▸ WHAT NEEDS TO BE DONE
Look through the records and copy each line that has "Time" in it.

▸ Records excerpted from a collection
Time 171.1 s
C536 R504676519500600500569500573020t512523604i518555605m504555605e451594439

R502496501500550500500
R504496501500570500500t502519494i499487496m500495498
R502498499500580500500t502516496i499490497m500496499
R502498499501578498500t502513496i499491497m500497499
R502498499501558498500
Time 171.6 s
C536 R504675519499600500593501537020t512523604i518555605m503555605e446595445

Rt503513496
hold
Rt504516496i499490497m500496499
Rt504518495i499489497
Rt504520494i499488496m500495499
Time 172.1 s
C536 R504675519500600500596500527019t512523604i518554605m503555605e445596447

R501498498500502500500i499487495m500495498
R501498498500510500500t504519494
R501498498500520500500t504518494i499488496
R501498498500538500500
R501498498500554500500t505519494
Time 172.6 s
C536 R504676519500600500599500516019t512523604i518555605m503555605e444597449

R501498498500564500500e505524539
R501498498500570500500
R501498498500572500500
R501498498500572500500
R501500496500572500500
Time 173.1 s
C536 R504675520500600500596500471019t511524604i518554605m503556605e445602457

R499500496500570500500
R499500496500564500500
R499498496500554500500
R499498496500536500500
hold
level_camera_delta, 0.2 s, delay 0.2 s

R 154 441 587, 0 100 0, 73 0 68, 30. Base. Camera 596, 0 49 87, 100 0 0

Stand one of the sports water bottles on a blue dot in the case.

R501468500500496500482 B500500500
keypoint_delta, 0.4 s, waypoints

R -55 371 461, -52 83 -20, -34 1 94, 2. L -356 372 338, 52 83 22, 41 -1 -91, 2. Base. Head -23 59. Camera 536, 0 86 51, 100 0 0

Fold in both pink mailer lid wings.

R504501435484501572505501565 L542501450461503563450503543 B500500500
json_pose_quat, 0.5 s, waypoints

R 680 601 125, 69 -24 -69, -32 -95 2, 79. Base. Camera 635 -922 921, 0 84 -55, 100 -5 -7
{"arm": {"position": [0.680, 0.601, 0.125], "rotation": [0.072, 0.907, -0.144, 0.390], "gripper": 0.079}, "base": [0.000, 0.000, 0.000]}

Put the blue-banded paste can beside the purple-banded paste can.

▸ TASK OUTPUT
Time 171.1 s
Time 171.6 s
Time 172.1 s
Time 172.6 s
Time 173.1 s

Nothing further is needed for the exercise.